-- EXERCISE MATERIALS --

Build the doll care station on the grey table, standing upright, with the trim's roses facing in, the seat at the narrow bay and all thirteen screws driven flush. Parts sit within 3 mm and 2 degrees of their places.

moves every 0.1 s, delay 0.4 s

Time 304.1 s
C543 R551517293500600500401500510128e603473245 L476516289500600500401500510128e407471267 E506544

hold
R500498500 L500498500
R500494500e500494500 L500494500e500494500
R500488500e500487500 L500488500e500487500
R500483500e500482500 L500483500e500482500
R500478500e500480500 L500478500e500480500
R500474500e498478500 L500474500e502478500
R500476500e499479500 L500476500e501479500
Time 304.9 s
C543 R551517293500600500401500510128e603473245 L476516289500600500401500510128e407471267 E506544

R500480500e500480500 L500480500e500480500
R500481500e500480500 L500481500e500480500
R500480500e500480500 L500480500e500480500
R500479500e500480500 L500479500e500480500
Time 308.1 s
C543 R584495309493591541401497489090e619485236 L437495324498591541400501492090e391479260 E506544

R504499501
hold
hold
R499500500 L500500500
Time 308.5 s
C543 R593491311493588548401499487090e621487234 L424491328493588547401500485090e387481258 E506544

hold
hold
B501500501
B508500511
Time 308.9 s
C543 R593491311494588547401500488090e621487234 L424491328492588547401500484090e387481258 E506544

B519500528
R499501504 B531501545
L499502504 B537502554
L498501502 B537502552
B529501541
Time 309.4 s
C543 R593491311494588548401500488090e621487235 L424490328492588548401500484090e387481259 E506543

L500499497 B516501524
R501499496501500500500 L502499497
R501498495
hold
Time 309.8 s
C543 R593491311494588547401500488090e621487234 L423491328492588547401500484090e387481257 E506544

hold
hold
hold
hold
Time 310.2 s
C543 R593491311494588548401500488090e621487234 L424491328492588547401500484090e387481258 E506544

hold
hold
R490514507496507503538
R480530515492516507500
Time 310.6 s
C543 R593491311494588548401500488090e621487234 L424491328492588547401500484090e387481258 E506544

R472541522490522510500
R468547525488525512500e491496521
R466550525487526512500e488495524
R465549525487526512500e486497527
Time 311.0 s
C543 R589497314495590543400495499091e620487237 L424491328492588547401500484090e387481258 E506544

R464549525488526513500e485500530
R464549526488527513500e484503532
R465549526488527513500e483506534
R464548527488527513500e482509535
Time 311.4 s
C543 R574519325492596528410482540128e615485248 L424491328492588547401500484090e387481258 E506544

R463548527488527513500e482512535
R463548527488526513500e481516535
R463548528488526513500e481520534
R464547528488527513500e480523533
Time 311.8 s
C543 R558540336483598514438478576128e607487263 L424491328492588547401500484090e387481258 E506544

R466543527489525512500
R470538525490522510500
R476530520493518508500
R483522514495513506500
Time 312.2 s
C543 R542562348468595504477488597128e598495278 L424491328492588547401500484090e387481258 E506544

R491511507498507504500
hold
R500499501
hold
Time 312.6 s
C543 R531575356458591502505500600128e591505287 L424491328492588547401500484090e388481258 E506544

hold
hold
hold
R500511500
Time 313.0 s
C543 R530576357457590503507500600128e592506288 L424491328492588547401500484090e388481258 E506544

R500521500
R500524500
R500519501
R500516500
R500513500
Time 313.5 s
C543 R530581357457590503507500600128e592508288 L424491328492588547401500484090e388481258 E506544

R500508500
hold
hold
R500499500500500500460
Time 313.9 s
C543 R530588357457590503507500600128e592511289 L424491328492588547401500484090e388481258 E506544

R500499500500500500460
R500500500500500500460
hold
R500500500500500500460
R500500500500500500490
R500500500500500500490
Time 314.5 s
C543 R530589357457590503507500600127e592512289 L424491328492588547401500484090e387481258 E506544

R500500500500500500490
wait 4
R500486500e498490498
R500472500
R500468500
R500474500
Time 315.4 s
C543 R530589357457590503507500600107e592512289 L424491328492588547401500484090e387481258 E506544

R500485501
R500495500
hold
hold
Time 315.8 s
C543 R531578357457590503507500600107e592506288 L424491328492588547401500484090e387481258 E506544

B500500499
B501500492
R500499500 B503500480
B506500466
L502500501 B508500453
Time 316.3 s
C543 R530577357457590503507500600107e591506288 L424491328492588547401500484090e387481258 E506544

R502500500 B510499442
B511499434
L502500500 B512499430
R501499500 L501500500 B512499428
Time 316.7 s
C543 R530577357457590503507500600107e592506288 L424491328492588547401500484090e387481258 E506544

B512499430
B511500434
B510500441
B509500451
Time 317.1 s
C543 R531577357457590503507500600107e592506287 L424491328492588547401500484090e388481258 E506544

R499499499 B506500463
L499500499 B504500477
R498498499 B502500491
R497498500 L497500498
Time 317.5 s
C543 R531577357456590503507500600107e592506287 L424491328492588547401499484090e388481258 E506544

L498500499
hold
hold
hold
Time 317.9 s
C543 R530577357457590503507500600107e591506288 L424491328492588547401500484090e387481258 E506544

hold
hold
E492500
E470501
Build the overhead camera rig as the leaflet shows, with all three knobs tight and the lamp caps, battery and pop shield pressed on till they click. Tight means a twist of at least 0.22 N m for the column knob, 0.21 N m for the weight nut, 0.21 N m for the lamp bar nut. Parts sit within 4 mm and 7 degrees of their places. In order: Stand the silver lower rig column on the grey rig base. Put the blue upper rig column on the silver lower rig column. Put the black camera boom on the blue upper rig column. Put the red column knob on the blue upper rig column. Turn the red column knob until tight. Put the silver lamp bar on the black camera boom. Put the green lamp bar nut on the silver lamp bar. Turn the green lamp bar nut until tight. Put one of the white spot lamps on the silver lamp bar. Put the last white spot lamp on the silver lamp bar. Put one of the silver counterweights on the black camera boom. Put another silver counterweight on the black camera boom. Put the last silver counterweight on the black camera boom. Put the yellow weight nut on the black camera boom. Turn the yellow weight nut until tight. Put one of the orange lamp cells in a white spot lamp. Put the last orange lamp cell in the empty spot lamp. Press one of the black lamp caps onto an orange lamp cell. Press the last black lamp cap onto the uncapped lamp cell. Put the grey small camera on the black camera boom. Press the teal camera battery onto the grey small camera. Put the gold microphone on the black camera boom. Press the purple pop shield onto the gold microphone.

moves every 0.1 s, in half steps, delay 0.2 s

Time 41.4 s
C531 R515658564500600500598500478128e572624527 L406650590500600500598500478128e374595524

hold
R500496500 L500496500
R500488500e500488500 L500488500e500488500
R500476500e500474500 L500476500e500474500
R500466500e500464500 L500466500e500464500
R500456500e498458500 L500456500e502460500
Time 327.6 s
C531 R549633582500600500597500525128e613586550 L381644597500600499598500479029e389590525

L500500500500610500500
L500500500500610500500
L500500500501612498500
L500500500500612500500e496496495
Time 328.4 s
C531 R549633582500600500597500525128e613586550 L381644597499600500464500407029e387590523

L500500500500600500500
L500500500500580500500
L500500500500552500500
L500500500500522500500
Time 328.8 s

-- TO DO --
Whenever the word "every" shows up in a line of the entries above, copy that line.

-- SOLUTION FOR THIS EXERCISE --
moves every 0.1 s, delay 0.4 s
moves every 0.1 s, in half steps, delay 0.2 s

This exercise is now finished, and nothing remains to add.